A cigarra e a luta pelo trabalho
Cansado de cantarolar em
vão, pois já não era ouvido fazia tempo, uma cigarra macho do tipo carineta decidiu:
- Preciso fazer algo para
me garantir quando o inverno chegar.
Não queria passar pelo
vexame de mendigar como aquela mal falada cigarra dos tempos de outrora que não
tendo o que comer fora se humilhar à formiga por um nicho que fosse.
Mas o que fazer se só
sabia cantar? Pensou um bocado ante de emergir das trevas.
Viu um bando de
formigas trabalhadoras (isso é só uma coincidência) suprindo o formigueiro e se dispôs a ajudar
em troca de algum quinhão. Mas ouviu que havia excesso de contingente no cordão
e que fosse procurar outro algo para fazer.
- Posso cantar para
vocês enquanto trabalham? Perguntou, já levando os dedinhos às cordas do velho
banjo de quatro cordas, herança do seu tataravô.
- Não insista,
camarada, e veja se não nos atrapalha, o inverno tá logo ali.
Tirou de letra. Não
havia mal que já não tivesse espantado na vida desde que passara pela tormenta
da ecdise. Era preciso caminhar agora.
Adiante, deu com uma
nuvem de gafanhotos-soldado que patrulhavam a região na busca da melhor
vegetação para suprir a demanda. A cigarra logo se ofereceu para patrulhar
também em troca de algum retorno.
Mas de novo ouviu um
não como resposta. Daí propôs, já ajeitando o instrumento e estalando os dedos.
- Posso cantar uma bela
canção para alegrá-los enquanto patrulham.
- Ora, cigarra, desista
de nos iludir com cantigas, somos soldados, não está vendo? Vá procurar outro
que fazer pois o inverno está logo ali.
Nunca pensou que seria
fácil.
Já longe de casa, encontrou
uma colônia de cupins que devoravam um delicioso tronco de pinus-amarelo. Disse
que era bom comer ouvindo música. Os cupins o expulsaram, reclamando que não
tinha nada ali para uma cigarra, ainda mais para uma que só sabia cantar.
Um tanto caído, tentou
convencer um casal de louva-a-deus de que música fazia bem ao coito. Se deu mal. Se
tem uma coisa que louva-a-deus não tem é paciência com cantoria em qualquer
hora. Foi enxotada.
Chegou a flertar com a fêmea de um maribondo-caçador
para ser acolhido por ele na turma. Mas também não deu certo. Quase ele mesmo virou banquete da colmeia.

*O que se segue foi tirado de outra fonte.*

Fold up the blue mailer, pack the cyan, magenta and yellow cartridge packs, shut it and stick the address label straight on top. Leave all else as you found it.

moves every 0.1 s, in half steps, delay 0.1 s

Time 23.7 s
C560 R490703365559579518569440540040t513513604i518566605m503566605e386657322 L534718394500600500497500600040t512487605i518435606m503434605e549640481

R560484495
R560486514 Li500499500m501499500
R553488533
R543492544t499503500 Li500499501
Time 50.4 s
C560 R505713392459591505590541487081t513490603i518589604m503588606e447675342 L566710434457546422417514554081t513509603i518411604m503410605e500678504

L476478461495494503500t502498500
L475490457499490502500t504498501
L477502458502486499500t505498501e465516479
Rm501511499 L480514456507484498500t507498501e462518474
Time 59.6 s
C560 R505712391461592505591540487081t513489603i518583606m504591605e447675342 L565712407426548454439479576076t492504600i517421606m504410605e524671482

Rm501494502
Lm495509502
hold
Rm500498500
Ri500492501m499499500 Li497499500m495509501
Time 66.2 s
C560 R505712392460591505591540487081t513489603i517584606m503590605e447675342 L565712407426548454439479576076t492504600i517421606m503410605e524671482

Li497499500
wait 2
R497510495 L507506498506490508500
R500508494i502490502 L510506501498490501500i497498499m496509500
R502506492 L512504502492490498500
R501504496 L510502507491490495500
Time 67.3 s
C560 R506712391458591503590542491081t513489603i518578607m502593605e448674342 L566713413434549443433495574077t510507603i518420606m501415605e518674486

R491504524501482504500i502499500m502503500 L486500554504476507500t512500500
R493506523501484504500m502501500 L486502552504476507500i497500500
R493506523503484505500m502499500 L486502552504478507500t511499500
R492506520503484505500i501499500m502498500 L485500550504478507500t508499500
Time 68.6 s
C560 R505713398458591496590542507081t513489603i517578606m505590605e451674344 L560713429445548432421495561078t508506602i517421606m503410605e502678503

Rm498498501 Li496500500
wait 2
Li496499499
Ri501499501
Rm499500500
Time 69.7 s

E o inverno era logo ali. E achar o que comer que
era bom, nada.
Antes de se dá por
vencido, foi atraído por um canto estridente que vinha de longe. Era um canto
belo como aquele que fazia antes da empreitada de sair a procura de trabalho.
Seguiu o canto.
Já era noite quando encontrou um bando de cigarras a cantar fervorosas
as mais lindas canções de toda aquelas terras. Todas felizes com o que mais sabiam fazer para viver.
Nem precisou pedir. Foi chegando e ali ficando também a cantar.
Nem precisou pedir. Foi chegando e ali ficando também a cantar.
Tinha seiva para todos.
Era só cavar.
MORAL DA ESTÓRIA: Toda
luta é inglória quando o que menos importa é viver.